Communication in a wireless system may involve sending data in the UL and/or DL for conveying information. Moreover, control signaling is carried out for different purposes, such as for setting up or reconfiguring data channels. Apart from communication of data, different nodes of the wireless system, including access nodes and UEs, may be configured to transmit reference signals for various purposes, such as for measurement by other nodes in the wireless system. Various examples of such reference signals may be usable for location services, predominantly for positioning of a UE.

In some configurations, communication between a UE and an access node of the wireless network may allocated to a certain frequency segment referred to as a bandwidth part (BWP). For certain operations, which require or rely on the communication of reference signals, latency may be crucial. For instance, a certain number of reference signal occasions may be required to obtain successful operation, e.g. so as to convey sufficient energy or carry out a required number of successive measurements. In some scenarios, fitting a required number of reference signal occasions into a preconfigured BWP may be challenging, such as when the BWP is comparatively narrow and/or when the resources of that BWP are occupied to a large extent for other communication signaling purposes. As a result, latency may occur.

Within the field of positioning, i.e. determining a location of the UE, reference signal communication may be used in UL and/or DL. In this context, enhancements have been discussed for latency reductions.
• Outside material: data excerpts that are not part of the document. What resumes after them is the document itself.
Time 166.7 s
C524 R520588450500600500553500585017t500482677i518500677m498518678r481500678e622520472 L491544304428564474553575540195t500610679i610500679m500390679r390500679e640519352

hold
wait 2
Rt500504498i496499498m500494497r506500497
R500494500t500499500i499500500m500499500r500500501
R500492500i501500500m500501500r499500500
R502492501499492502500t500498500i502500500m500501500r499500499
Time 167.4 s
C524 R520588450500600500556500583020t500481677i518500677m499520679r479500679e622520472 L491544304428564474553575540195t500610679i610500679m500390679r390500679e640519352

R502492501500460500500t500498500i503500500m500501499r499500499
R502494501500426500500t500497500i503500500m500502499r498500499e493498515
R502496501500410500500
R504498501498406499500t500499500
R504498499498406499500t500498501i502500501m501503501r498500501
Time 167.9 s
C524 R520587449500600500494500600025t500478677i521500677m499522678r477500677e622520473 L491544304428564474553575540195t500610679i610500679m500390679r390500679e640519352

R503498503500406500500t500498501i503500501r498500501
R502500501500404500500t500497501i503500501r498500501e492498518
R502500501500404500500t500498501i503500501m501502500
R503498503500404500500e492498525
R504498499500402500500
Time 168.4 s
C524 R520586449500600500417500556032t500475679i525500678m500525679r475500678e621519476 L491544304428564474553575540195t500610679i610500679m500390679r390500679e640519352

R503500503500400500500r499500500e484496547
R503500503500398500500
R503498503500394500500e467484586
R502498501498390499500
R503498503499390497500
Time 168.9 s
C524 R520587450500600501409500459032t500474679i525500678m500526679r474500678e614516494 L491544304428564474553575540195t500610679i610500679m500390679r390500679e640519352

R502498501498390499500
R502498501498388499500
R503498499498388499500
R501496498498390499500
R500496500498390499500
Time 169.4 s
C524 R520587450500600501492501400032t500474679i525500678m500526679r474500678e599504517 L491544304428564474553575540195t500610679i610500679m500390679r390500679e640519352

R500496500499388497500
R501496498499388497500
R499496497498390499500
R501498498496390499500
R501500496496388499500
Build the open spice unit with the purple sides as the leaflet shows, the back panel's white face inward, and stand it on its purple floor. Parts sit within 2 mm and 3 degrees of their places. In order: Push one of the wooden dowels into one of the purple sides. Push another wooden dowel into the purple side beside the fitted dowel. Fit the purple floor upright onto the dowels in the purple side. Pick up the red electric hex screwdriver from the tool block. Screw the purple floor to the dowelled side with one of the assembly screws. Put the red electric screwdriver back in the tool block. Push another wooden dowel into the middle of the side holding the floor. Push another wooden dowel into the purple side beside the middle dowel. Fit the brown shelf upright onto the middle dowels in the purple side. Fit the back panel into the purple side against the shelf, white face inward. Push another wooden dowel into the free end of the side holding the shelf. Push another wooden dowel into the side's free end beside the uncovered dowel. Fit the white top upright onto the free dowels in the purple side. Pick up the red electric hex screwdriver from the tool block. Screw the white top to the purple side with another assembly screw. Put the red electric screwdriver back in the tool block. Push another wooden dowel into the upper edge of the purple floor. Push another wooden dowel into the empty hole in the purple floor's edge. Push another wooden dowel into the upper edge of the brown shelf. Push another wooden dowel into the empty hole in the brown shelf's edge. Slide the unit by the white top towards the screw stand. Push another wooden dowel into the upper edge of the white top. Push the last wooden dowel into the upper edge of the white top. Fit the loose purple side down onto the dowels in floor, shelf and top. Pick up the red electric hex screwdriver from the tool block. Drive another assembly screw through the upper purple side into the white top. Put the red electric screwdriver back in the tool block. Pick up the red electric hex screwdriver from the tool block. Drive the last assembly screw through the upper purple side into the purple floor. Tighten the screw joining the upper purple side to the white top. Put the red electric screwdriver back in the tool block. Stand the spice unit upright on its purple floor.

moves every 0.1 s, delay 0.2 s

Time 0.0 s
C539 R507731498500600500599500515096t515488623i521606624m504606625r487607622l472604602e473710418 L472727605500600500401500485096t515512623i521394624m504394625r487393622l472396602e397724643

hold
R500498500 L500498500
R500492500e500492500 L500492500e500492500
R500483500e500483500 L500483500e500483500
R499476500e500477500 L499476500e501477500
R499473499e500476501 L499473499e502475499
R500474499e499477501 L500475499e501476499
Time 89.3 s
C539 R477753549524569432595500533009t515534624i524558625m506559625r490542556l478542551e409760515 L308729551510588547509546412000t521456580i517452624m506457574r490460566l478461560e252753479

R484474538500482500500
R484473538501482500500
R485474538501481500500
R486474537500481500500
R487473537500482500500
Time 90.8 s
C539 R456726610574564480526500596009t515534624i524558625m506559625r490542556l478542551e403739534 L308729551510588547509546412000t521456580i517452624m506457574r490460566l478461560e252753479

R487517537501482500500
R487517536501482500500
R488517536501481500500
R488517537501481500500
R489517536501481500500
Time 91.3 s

A suggested solution for reducing latency that has been discussed is to utilize preconfigured measurement gaps (MG) with lower latency to perform the transmission of the positioning signals. The MG will occur in the preconfigured used BWP, and may free up resources for use by positioning signals, for the purpose of accomplishing a required number of reference signal occasions in a shorter time span.

There nevertheless exists a need for improved or alternative methods for tackling the issue of latency in reference signal communication.

Summary

In view of the foregoing, solutions are presented herein for improving communication of reference signals where such reference signals are required for latency sensitive operations. The invention targets this objective and is defined by the independent claims, whereas various further advantageous features are set out in the dependent claims. Brief description of the drawings

Fig. 1 schematically illustrates an implementation of a wireless communication system, in which a UE communicates with a network node, such as an access node of wireless network.

Fig. 2 schematically illustrates a UE configured to communicate with the wireless network according to various examples.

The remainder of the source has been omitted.